The Falling Soldier, one of the most famous war photographs ever published, was staged and might not even have been taken by its official author Robert Capa, a Spanish researcher has claimed after spending two decades investigating the image.

I’ve always thought it obvious that it was staged. Opinions differ, obviously…..

13 thoughts on “Hmm, yes”

  1. To me, it looks as if he just slipped coming down a bank. There’s probably a first shot of him posing manfully at the top with his rifle, and then a third one of him rolling on his backside with a sheepish expression on his face.

    If they could be found, it would make a lovely triptych.

  2. Aren’t most/all famous photos fake? The marines holding up the flag at Iwo Jima is. The cockney milkman working on through the Blitz is. The Red Army soldiers at the Reichstag is. There’s a couple of famous couple-kissing photos that are so fake you have to laugh.

  3. Bloke in North Dorset

    The (in)famous one of the Marines leaving government house with their hands in the air in the Falklands isn’t fake, although the headline and story saying they surrendered without a fight is.

  4. Bloke in the Fourth Reich

    Wouldn’t surrendering without a fight, when massively outnumbered by more heavily-armed forces, have been the sensible thing to do? Can any of our military experts comment?
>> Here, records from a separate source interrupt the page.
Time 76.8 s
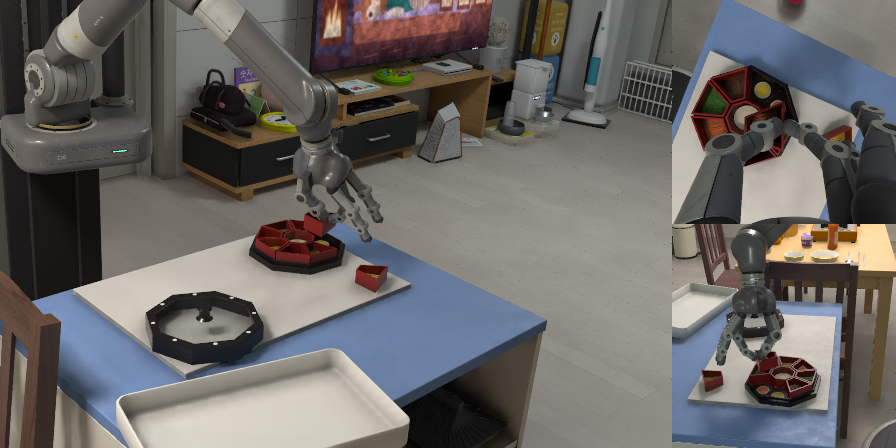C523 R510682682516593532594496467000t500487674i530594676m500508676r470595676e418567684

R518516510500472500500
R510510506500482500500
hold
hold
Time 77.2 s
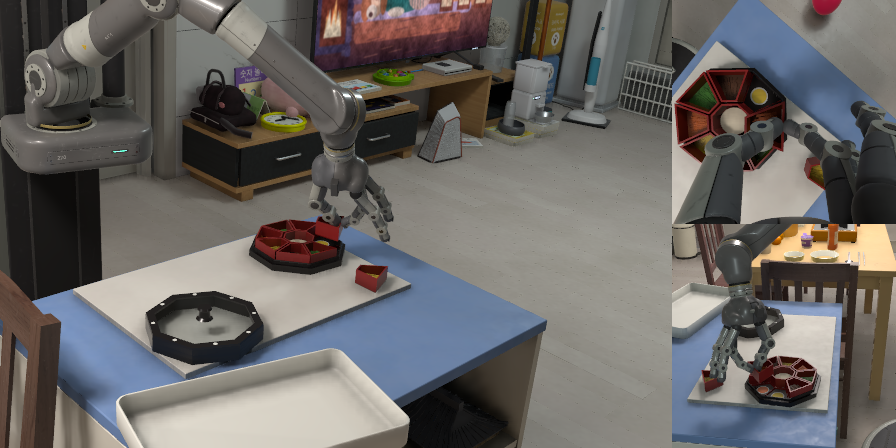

    Yeah, I know they didn’t surrender without a fight.

  5. Bi4R- Sensible maybe but in this case they killed the national hero commando leader storming gvt house. And then said ok we’ll come out. Which is a massive credit to those marines and their unit….and then they came back with their mates.

  6. “Aren’t most/all famous photos fake? The marines holding up the flag at Iwo Jima is.” What’s fake about it? They were ordered to replace a small flag with a large one, which they did. The photographer didn’t ask them to do it. In fact, he didn’t know what he had until he developed the film.

  7. It’s fake, as you must surely know, because it was presented to the world as the marines raising the flag on a hill they had just captured. It was not presented as “we’d taken the hill and put up a flag and then our colonel (or whoever it was) wanted a glory shot so some other fellows were sent up the hill to strike a martial pose with a bigger flag.”

    Since the point of the little re-enactment was presumably publicity the yarn that the photographer didn’t know what he’d got is obviously a shaggy dog story.

  8. WKPD agrees about the shaggy dog story. “Realizing he was about to miss the action, Rosenthal quickly swung his camera up and snapped the photograph without using the viewfinder. Ten years after the flag-raising, Rosenthal wrote:
    ‘Out of the corner of my eye, I had seen the men start the flag up. I swung my camera and shot the scene. That is how the picture was taken, and when you take a picture like that, you don’t come away saying you got a great shot. You don’t know.'”

  9. I saw a v interesting documentary about the USA’s film units. George Stevens ( Shane etc) operated in Europe and John Ford in the Pacific.
    Whereas nearly all of Stevens’ footage is proper cinema verite, Ford re enacted a lot of scenes ( in color ) for the newsreels and eventually a feature film.

    Of course footage of El Alamein was faked for the film Desert Victory, but that was admitted in the opening credits.